En réalité, il se pose un véritable problème de fonctionnement dans les hôpitaux publics et autres centres de santé du pays. Et il est actuellement prioritaire de poser le diagnostic du secteur afin de trouver le remède adéquat pour le redresser, pour le remettre en place et faire marcher à nouveau toute la pyramide sanitaire béninoise. Le Pr Dorothée Kindé Gazard a le devoir de prendre le taureau par les cornes. « Aux grands maux, les grands remèdes » dit un adage. Il n’est plus question de lésiner sur les moyens au risque de voir d’ici là le peu qui reste s’effondrer comme un château de carte. En plus de cela, le redéploiement du personnel sanitaire est très nécessaire. Les défaillants doivent être relevés de leur poste et permettre à d’autres plus expérimentés de prendre les choses en main. Pour ce faire, il faut changer les donnes ; il faut redistribuer les cartes en exigeant des acteurs du secteur et plus précisément des dirigeants des formations sanitaires et le personnel soignant à divers niveaux, des bonnes pratiques et le compte rendu immédiat tant au plan administratif que sur la gestion des épidémies. Il faudrait dorénavant tabler sur la compétence, la qualification, l’amour pour la profession et l’engagement de se mettre résolument au service des communautés, partout où besoin sera. Les grèves intempestives qui ont caractérisé le secteur jusque là doivent disparaitre. Pour y parvenir, l’Etat doit aussi jouer son rôle et mettre à dispositions de tout le secteur les moyens nécessaires car une mission exige nécessairement des moyens.
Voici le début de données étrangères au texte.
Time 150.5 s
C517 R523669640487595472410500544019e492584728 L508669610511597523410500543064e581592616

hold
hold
Il est vrai que la ministre ne dispose pas d’une baguette magique pour tout faire dans un laps de temps, mais il urge de mettre en place une politique claire de redéfinition de la pyramide sanitaire du pays et d’impliquer les communautés à la base dans la gestion de ces centres de santé. En recevant il y a quelques jours tous les directeurs départementaux de la santé et les directeurs des hôpitaux de zones et autres, l’opinion publique se rend à l’évidence que la ministre a bien comprise les enjeux et c’est d’ailleurs ce qui justifie sa déclaration « Notre secteur n’est plus performant. Ce n’est pas moi qui le dis, mais ce sont les usagers des hôpitaux et les partenaires techniques et financiers qui se plaignent. Notre secteur a mal et je ne suis pas fière. Il y a des dysfonctionnements que nous pouvons corriger même sans avoir de grands moyens ».
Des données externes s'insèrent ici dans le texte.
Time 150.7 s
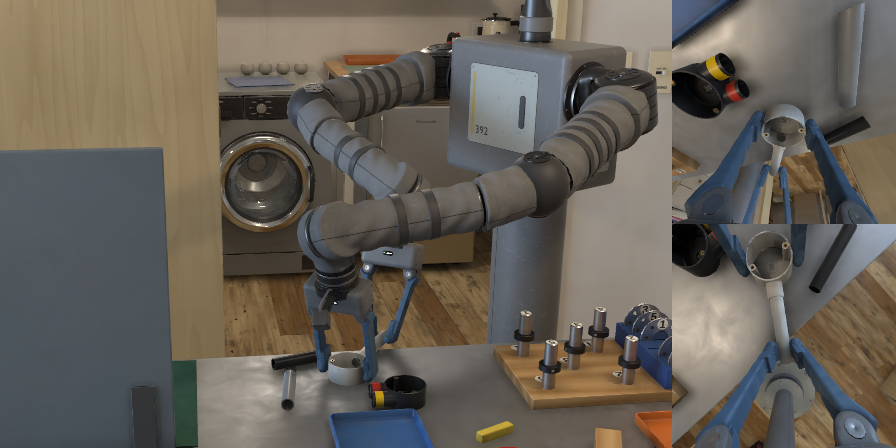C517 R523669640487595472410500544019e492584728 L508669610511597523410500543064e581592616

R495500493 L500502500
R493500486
Au cours de son périple dans le Mono-Couffo, la ministre a également reconnu qu’il faut la réhabilitation des unités villageoises à travers l’extension des services de santé. Ce sont de pareilles mesures qui pourront amener les acteurs du secteur de la santé et les populations à mieux s’investir pour des soins de qualité dans le pays et faire renaitre de ses centres le secteur de la santé est mourant.
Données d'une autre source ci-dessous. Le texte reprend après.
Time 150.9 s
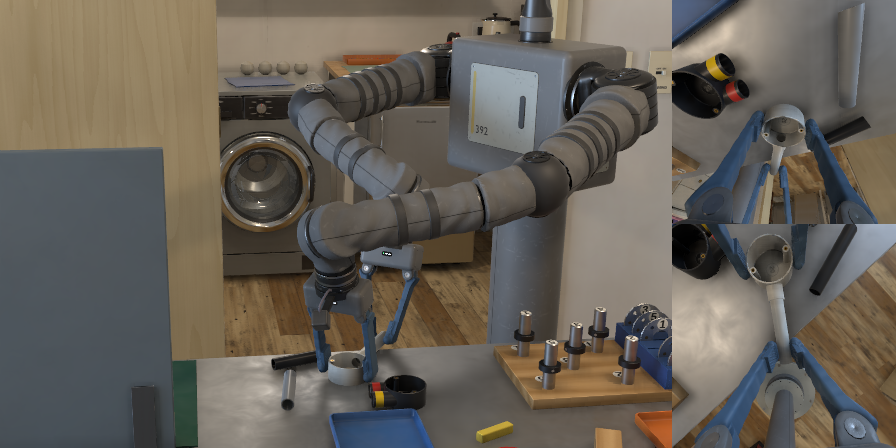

Le Pr Dorothée Kindé Gazard, est bien certain qu’il est possible de relever le secteur, qu’il est possible que la santé soit au cœur du développement, qu’il est possible que chaque citoyen ait droit à des soins de santé de qualité et à moindre coût. Pour avoir eu le privilège d’avoir franchi toutes les étapes dans le secteur elle sait que c’est possible de changer les indicateurs. Il est alors temps qu’elle remette au travail tous les acteurs du secteur pour qu’ensemble ils puissent relever les grands défis du secteur de la santé et permettre au Bénin de répondre présent au rendez-vous de 2015 en matière des Omd.